Strangely enough, Gondwana had already split up long before the first known ratites existed. The most extreme case of this phenomenon may lie in the moas of New Zealand, over three meter tall titanic ratites of the clade Dinornithiformes, which first evolved in the Miocene, 80 million years after the Zealandia continent split from Antarctica. In addition, new evidence suggests a ghost lineage is impossible, as the continent of Zealandia may have completely sunk.

All evidence seems to point towards a conclusion that the tinamous have limited flight powers compared to their ancestors as well, and that at some point in the past, palaeognaths had the same flight capabilities as their sister taxon.

This timeline is different. Sixty million years ago, during the middle Palaeocene, a sudden change in climate turned the Earth into an icehouse world 40 million years premature, and with the icehouse world staying until the present day, Zealandia did as well. This is not only a land of birds, mammals live here as well, mainly odd stem-marsupials present in Antarctica just before Zealandia split. But yet another lineage unknown to the fossil record lives on this continent. In the absence of birds of prey, fully flying aerial palaeognaths rule the skies. These are the Struthioraptoriformes.


The Struthioraptoriformes first evolved 70 million years ago, and were perhaps the first birds of prey. The lineage of predatory theropods continued without a break as the Struthioraptoriformes had evolved before the dawn of the Cenozoic. Apparently basal palaeognaths, this order began as relatively small birds (compared to the palaeognaths of Home Earth) which hunted New Zealand's endemic marsupials, Zelandiadelphia, the likely sister taxon to the more diverse Australodelphia. These marsupials took the niches of rodents and shrews, but more specialised forms never evolved. On Home Earth, the Struthioraptoriformes left no trace of their existence in the bad fossil record of Zealandia, and were forced to become sea birds before dying off around 30 million years ago when Zealandia was near its peak sinking point, perhaps sinking completely soon after.

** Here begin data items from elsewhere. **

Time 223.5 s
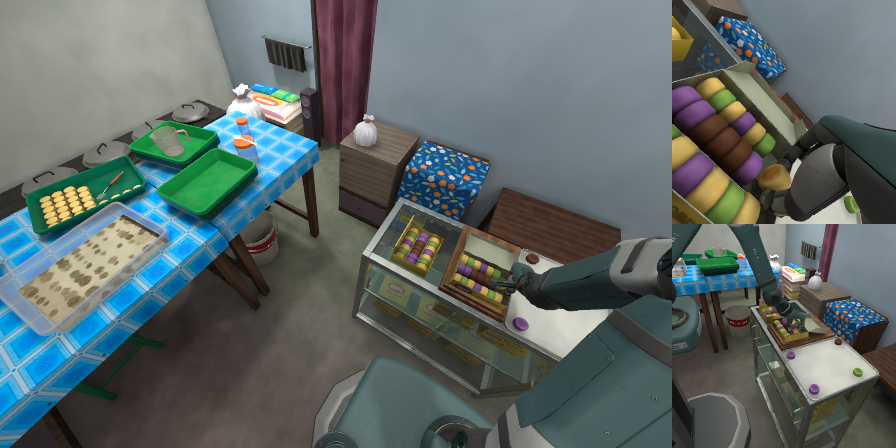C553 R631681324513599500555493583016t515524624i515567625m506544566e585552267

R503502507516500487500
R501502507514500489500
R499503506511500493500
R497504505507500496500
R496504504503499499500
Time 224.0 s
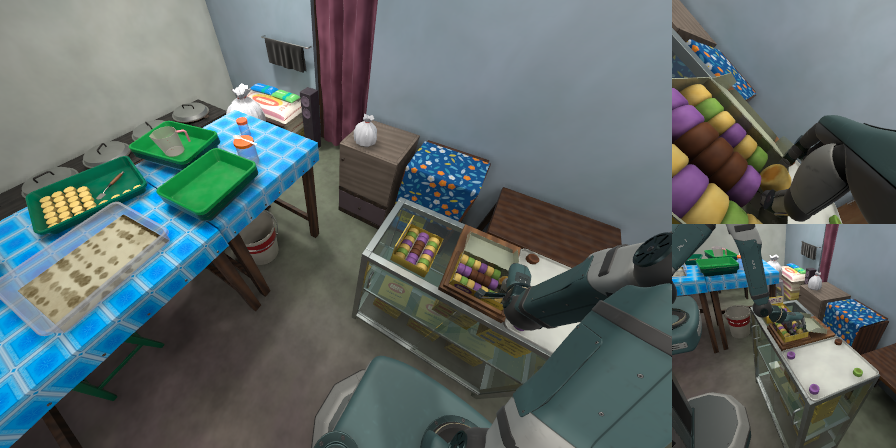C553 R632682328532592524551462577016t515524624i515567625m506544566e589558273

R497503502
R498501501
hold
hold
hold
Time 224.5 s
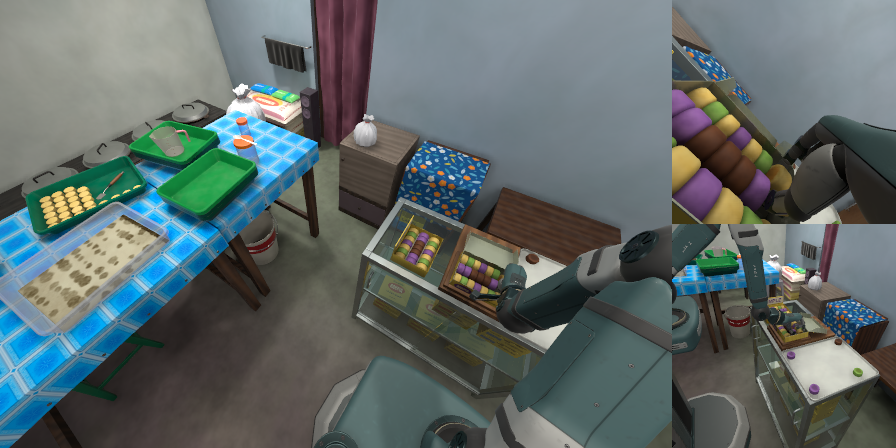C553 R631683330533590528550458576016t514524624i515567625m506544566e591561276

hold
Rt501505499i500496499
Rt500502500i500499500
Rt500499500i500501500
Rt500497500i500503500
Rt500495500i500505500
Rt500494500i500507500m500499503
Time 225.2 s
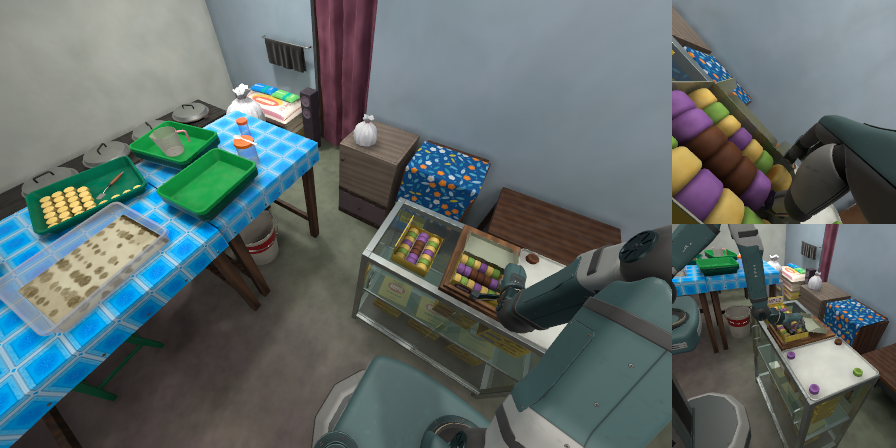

In this timeline, a sudden, small change in the Earth's orbit led to Miocene-like temperatures occurring when on Home Earth the Palaeocene-Eocene Thermal Maximum was building up. These temperatures remained relatively constant, but the sea levels stayed over 30 metres lower than in our timeline. This difference was enough to stop 80% of the low-lying continent of Zealandia from sinking. Zealandia's endemic fauna diversified, with seven species of tuatara, ten species of lizard (likely coming through a narrower sea passage from Australia), and five species of sea turtle making up the continent's reptilian fauna.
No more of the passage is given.